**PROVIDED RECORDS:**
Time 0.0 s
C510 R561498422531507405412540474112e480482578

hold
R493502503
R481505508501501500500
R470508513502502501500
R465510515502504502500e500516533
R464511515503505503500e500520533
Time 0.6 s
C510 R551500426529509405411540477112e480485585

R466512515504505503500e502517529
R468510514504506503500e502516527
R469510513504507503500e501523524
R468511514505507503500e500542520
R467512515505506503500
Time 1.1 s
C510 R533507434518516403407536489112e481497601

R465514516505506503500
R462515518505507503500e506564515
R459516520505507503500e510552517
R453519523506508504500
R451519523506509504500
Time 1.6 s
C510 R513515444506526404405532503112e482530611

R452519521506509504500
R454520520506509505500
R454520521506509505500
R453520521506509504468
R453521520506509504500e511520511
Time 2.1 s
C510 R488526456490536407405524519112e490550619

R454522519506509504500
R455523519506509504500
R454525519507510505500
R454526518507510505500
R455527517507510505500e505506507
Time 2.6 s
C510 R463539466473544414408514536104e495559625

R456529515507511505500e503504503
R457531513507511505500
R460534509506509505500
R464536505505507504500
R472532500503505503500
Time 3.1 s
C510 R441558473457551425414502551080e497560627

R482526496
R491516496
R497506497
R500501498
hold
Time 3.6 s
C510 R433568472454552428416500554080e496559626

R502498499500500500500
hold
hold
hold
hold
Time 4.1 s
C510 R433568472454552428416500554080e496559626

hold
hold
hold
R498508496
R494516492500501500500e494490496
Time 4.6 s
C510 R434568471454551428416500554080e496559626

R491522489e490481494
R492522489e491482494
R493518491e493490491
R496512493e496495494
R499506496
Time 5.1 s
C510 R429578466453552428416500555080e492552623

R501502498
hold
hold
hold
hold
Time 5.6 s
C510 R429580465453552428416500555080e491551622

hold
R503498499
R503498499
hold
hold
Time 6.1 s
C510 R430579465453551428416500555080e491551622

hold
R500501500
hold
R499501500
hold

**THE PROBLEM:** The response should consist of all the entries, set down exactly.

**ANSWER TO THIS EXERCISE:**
Time 0.0 s
C510 R561498422531507405412540474112e480482578

hold
R493502503
R481505508501501500500
R470508513502502501500
R465510515502504502500e500516533
R464511515503505503500e500520533
Time 0.6 s
C510 R551500426529509405411540477112e480485585

R466512515504505503500e502517529
R468510514504506503500e502516527
R469510513504507503500e501523524
R468511514505507503500e500542520
R467512515505506503500
Time 1.1 s
C510 R533507434518516403407536489112e481497601

R465514516505506503500
R462515518505507503500e506564515
R459516520505507503500e510552517
R453519523506508504500
R451519523506509504500
Time 1.6 s
C510 R513515444506526404405532503112e482530611

R452519521506509504500
R454520520506509505500
R454520521506509505500
R453520521506509504468
R453521520506509504500e511520511
Time 2.1 s
C510 R488526456490536407405524519112e490550619

R454522519506509504500
R455523519506509504500
R454525519507510505500
R454526518507510505500
R455527517507510505500e505506507
Time 2.6 s
C510 R463539466473544414408514536104e495559625

R456529515507511505500e503504503
R457531513507511505500
R460534509506509505500
R464536505505507504500
R472532500503505503500
Time 3.1 s
C510 R441558473457551425414502551080e497560627

R482526496
R491516496
R497506497
R500501498
hold
Time 3.6 s
C510 R433568472454552428416500554080e496559626

R502498499500500500500
hold
hold
hold
hold
Time 4.1 s
C510 R433568472454552428416500554080e496559626

hold
hold
hold
R498508496
R494516492500501500500e494490496
Time 4.6 s
C510 R434568471454551428416500554080e496559626

R491522489e490481494
R492522489e491482494
R493518491e493490491
R496512493e496495494
R499506496
Time 5.1 s
C510 R429578466453552428416500555080e492552623

R501502498
hold
hold
hold
hold
Time 5.6 s
C510 R429580465453552428416500555080e491551622

hold
R503498499
R503498499
hold
hold
Time 6.1 s
C510 R430579465453551428416500555080e491551622

hold
R500501500
hold
R499501500
hold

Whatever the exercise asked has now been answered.